TVLINE | Was that elaborate taxi cab bottleneck set piece actually shot on Central Park East?
DANIEL | Yes. [The city] lets you do that on a Sunday night for a certain number of hours. They gave us three blocks.
AMY | They gave us way more than I thought we were going to get… We rehearsed that scene at the Steiner Studios parking lot [in Brooklyn]. We cleared the parking lot and we brought in cabs and every crew member lined up their cars and we measured it and taped it and rehearsed it over and over because we simply wouldn’t have had time to put it all together [during the limited time we had to shoot along Central Park East]. It was two days with stand-ins for Marin Hinkle and Tony Shalhoub and then a day when we brought Marin and Tony in and we ran them around the Steiner parking lot.
DANIEL | It was Michael Mann type s–t we were doing.
TVLINE | Was that just a case of you wanting to include a big set piece in the final episode?
AMY | Rose and Midge were thick as thieves in the pilot. Best friends. And we had never really gotten back to that. Rose still had never seen Midge do stand-up — at least not in a sober state. Midge asking Rose to [attend the Gordon Ford Show] taping and Rose realizing that her daughter wants her to be a part of this thing that she has been so dismissive and afraid of was [a significant] emotional burst. And this felt like a fun, cinematic way to show how important it was to Rose. She will run through f–king [traffic] because she has to get to her daughter’s show.
TVLINE | What did Rose die of?
DANIEL | We figured it was cancer.
TVLINE | When in the timeline did she die?
AMY | She didn’t live too much longer after we saw her in Episode 7’s [1973 flash-forward.
TVLINE | How much of Gordon Ford’s enthusiastic reception to Midge’s four-minute set was genuine and how much of it was him just saving face?
AMY | It was 100 percent genuine. His pride is so big that for him to be won over he really had to be won over. His territory had been peed on. He was instructed to do something he didn’t want to do. We wanted it to be genuine, [almost like him admitting], “I was a d–k. You were the real deal.”
TVLINE | It cracked me up that Susie and Midge were still using a VCR in 2005…
AMY | Trying to get an old person, once they know how to do something, to do something else is [impossible]. At some point you’re just like, “F–k it. I press a button, something happens, that’s all I care about.”

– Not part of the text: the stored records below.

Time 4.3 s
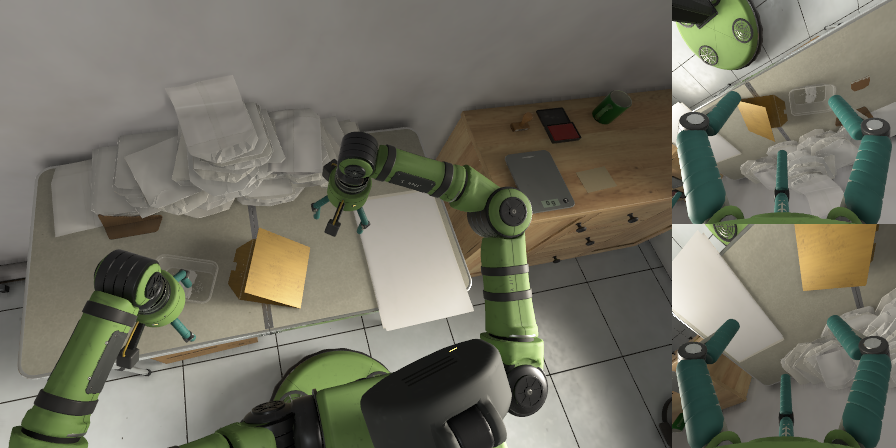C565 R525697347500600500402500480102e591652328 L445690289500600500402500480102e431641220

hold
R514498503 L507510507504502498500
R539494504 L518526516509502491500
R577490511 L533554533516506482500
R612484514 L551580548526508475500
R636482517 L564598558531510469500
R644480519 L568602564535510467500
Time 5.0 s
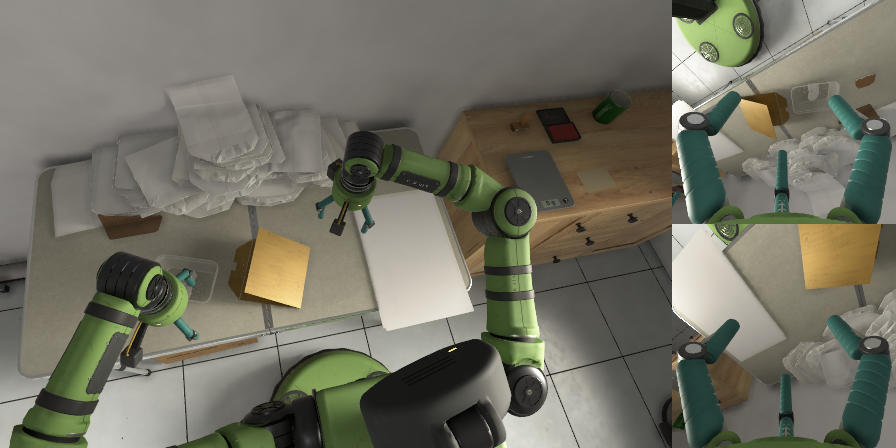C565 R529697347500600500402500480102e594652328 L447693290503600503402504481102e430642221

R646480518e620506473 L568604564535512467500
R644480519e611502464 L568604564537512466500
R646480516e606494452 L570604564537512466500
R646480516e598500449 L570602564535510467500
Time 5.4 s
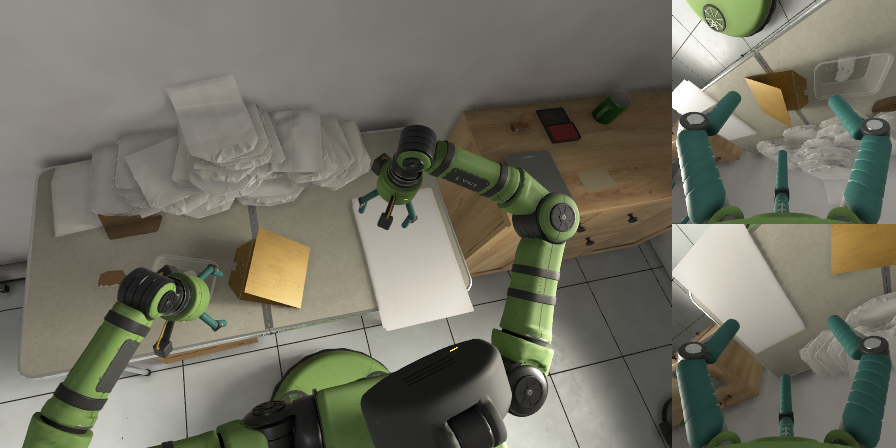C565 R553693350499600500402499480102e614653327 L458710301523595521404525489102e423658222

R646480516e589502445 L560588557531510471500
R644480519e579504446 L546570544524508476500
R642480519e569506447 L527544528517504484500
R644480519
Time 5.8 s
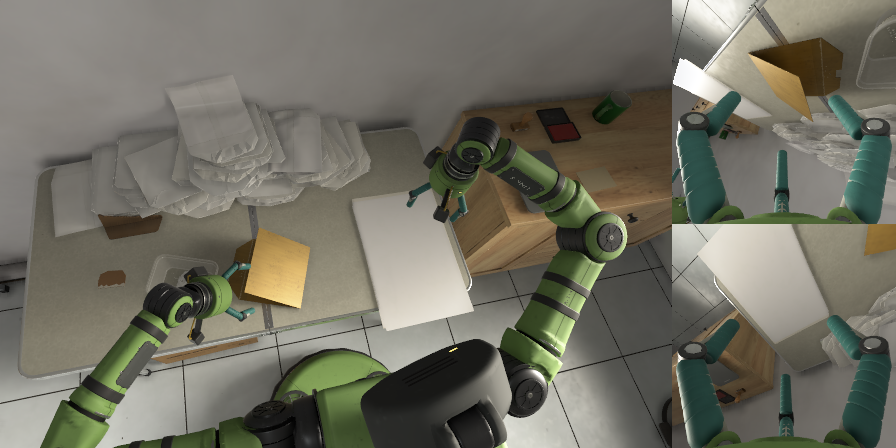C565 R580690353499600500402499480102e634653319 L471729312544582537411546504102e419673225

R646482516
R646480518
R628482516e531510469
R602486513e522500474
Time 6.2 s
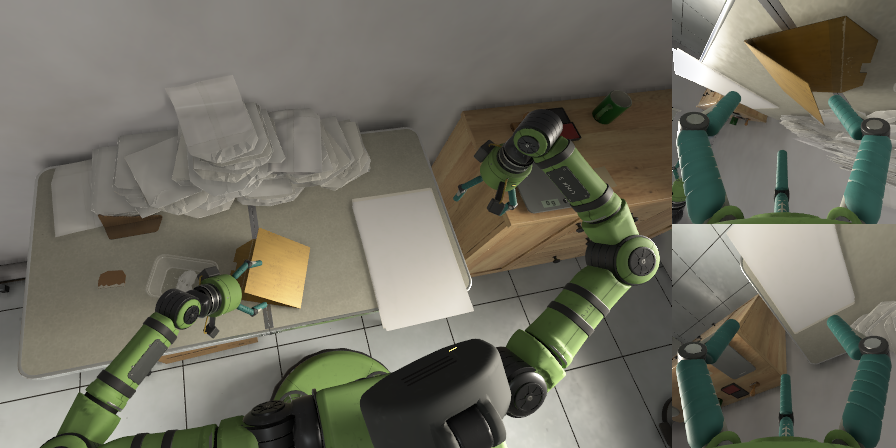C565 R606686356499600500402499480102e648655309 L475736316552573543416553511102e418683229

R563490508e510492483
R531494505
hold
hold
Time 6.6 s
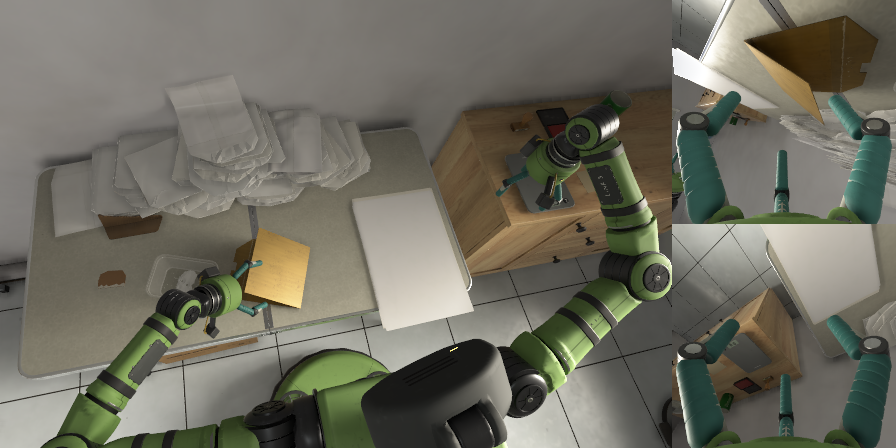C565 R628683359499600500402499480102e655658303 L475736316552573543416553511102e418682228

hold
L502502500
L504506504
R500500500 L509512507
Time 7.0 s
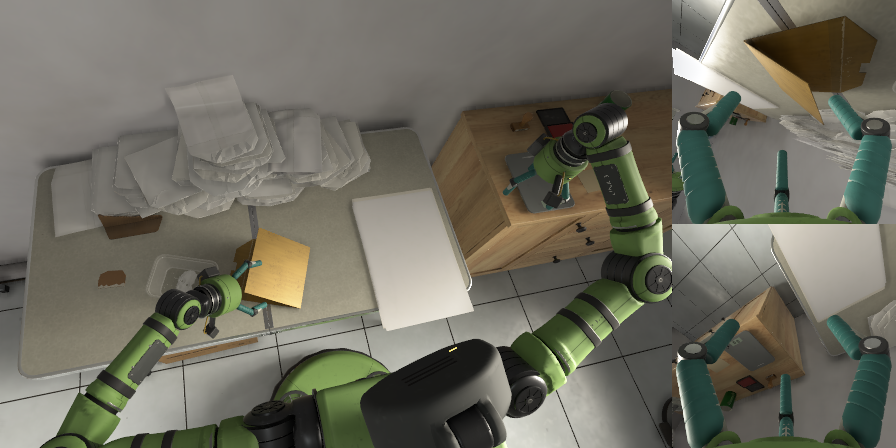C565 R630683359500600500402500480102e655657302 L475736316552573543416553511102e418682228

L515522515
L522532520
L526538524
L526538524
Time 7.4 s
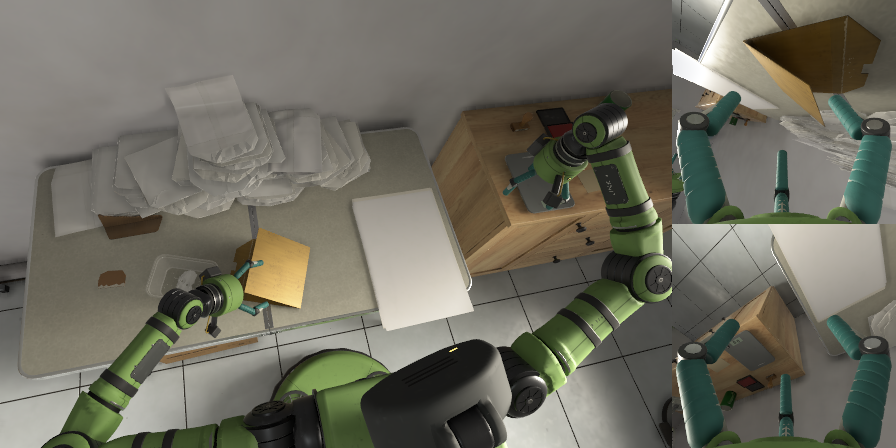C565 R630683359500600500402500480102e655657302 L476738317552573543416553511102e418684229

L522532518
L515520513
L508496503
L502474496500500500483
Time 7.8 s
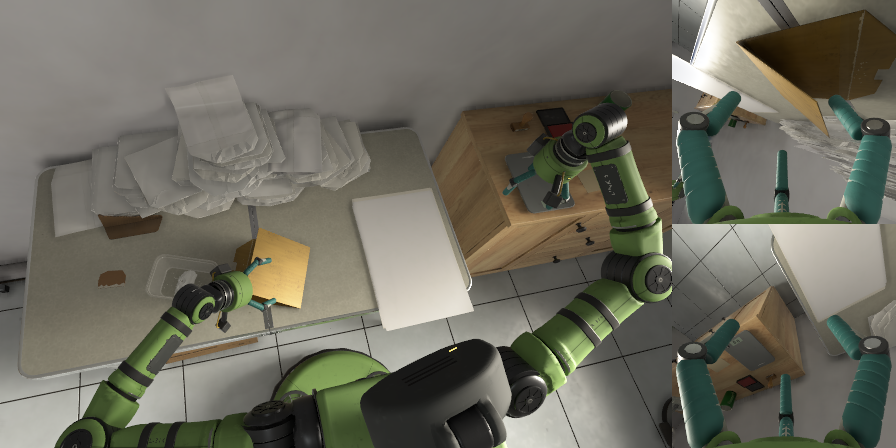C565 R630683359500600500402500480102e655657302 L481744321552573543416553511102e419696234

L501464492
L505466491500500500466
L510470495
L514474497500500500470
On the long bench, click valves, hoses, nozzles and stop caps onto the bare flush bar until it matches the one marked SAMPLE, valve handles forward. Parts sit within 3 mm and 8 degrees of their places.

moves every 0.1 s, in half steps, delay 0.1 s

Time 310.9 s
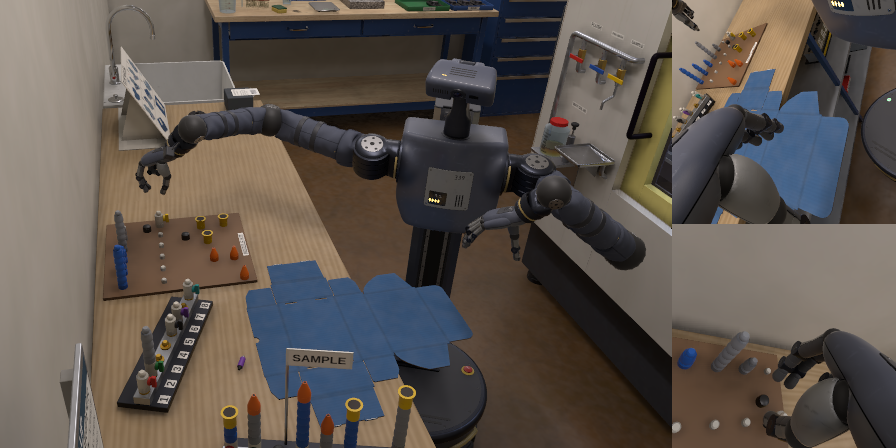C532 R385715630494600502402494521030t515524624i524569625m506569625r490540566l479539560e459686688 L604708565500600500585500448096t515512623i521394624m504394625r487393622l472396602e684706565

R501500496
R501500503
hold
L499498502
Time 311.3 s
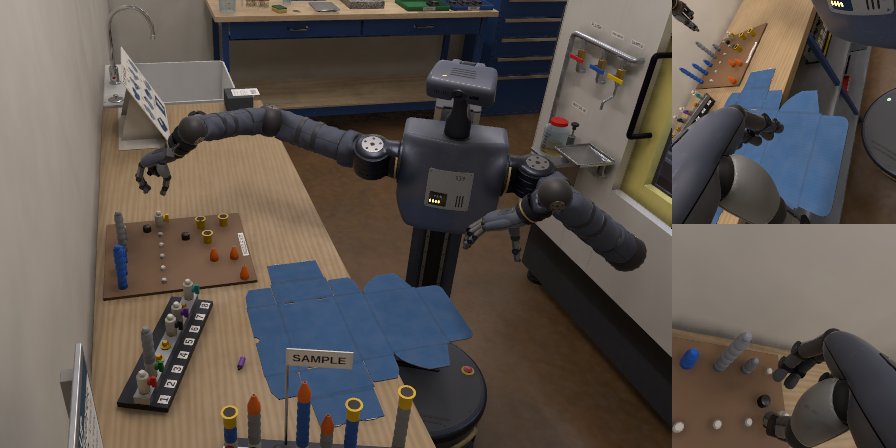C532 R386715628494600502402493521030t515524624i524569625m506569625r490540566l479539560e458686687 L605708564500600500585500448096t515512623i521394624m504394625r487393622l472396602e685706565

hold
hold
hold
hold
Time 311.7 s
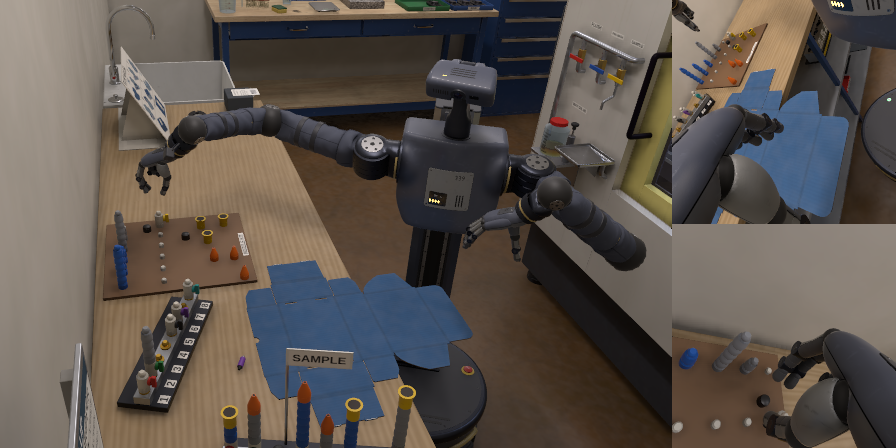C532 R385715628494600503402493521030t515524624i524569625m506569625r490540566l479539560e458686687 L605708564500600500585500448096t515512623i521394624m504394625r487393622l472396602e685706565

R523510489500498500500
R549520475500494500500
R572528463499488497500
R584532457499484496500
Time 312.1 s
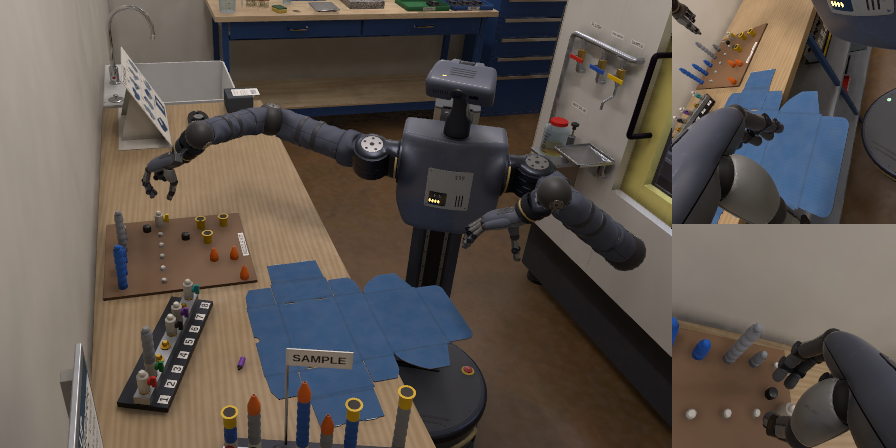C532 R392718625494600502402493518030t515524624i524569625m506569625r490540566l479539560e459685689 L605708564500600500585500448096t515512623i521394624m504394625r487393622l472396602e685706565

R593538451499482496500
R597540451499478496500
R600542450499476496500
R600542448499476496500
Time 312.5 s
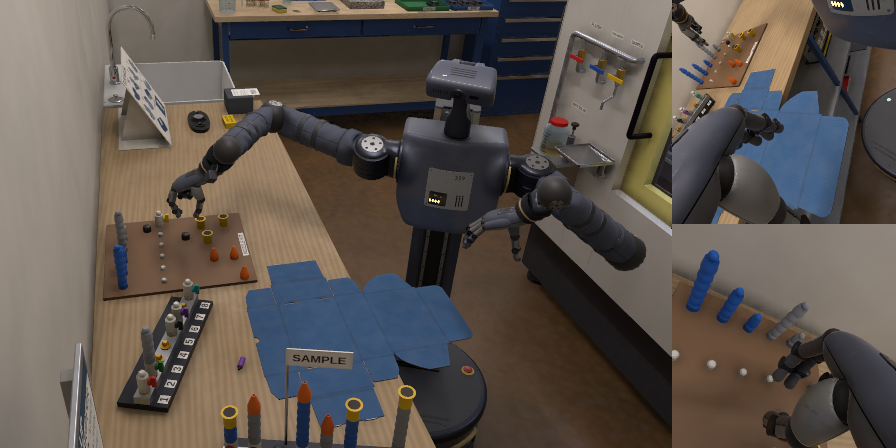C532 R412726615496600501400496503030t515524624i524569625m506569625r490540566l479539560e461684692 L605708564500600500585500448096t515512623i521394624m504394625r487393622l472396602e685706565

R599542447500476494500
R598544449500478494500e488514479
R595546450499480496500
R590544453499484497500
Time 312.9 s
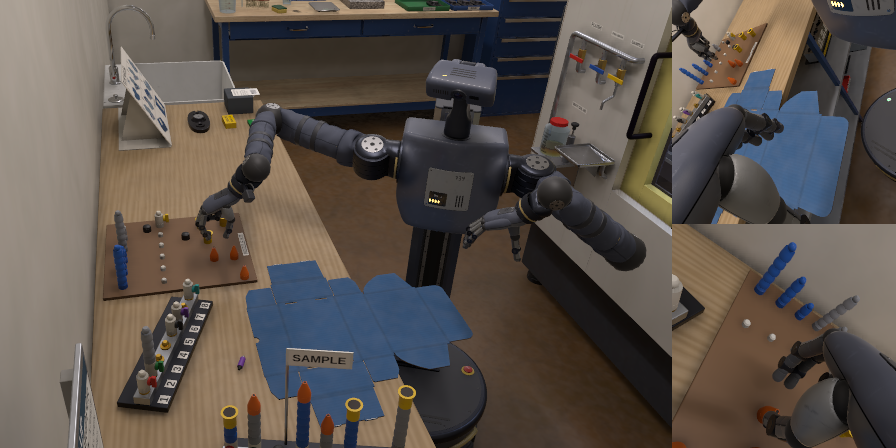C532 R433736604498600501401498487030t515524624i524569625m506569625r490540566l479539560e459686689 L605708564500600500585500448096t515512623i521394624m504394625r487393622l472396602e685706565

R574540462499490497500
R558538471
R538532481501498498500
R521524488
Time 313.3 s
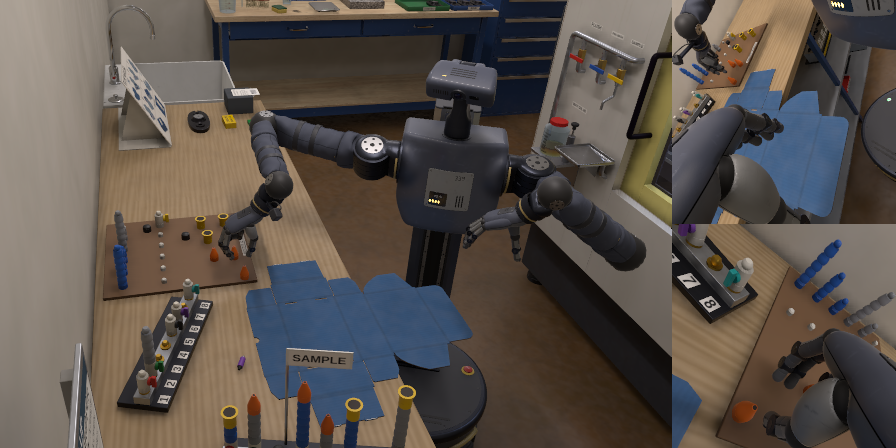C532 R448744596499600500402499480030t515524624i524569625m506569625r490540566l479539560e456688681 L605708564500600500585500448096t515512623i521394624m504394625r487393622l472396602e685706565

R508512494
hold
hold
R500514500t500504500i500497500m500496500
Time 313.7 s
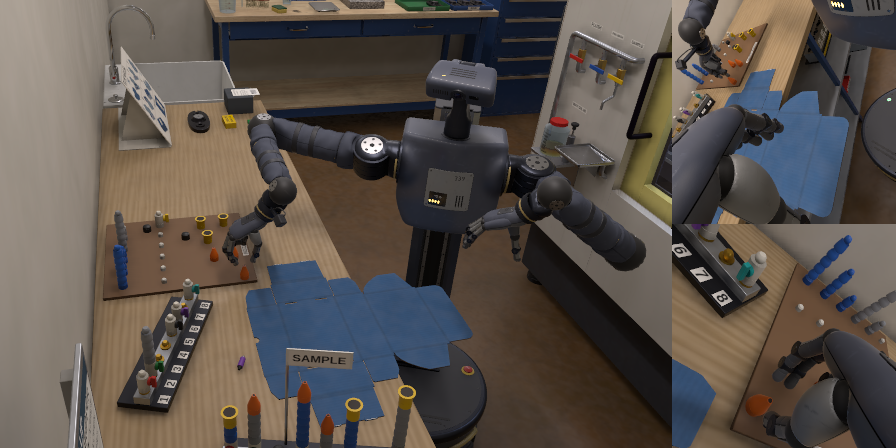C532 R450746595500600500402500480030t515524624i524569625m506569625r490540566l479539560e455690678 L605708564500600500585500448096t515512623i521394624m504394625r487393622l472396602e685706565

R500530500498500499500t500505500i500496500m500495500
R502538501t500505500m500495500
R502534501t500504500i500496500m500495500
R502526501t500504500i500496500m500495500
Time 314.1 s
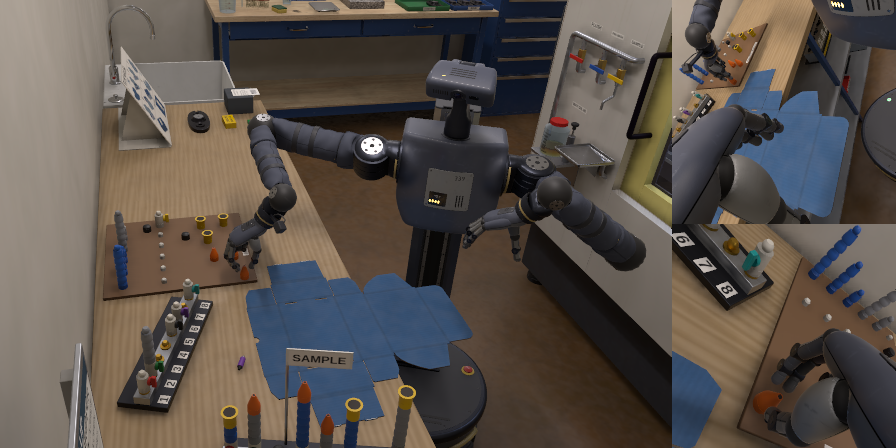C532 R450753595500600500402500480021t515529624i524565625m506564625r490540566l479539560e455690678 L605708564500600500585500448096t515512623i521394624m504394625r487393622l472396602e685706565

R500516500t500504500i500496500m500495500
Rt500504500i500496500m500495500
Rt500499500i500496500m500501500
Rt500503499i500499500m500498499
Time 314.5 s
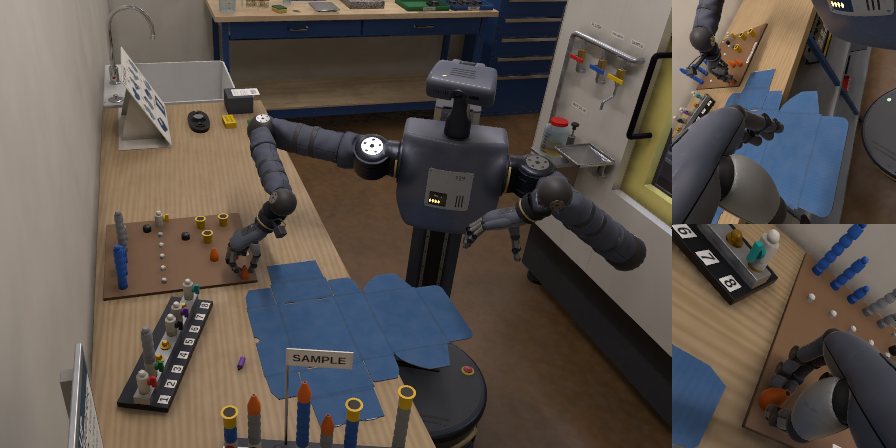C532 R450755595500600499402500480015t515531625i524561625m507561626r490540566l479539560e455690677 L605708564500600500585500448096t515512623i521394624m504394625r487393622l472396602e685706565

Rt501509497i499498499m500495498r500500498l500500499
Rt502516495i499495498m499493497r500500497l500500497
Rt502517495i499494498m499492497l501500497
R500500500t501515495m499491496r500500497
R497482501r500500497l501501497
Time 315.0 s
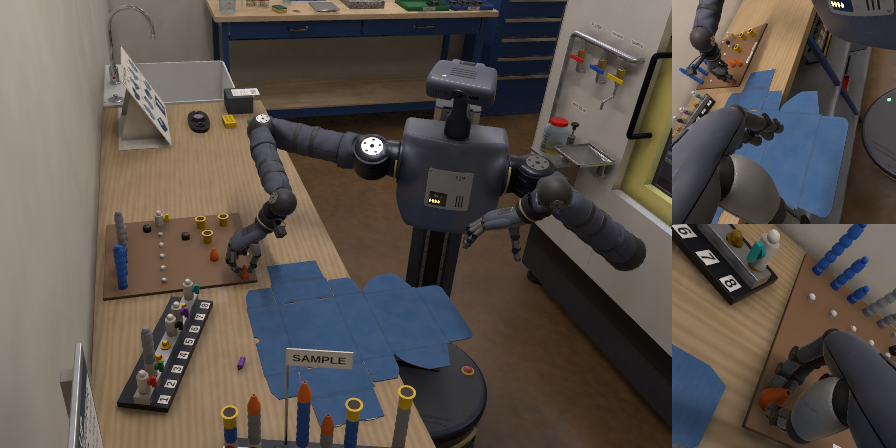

TVLINE | Kudos to the team who made Rachel Brosnahan and Alex Borstein look genuinely old in that final [Midge-Susie] scene.
AMY | That was our biggest [concern] this year.
DANIEL | That’s good to hear because it’s so [hard] to do… We hired Mike Marino, one of the best prosthetic artists in the business… It was a lot of work.
AMY | We didn’t want people to be so [pulled] out of the reality of it that they’re just staring at the makeup and they don’t hear the scene.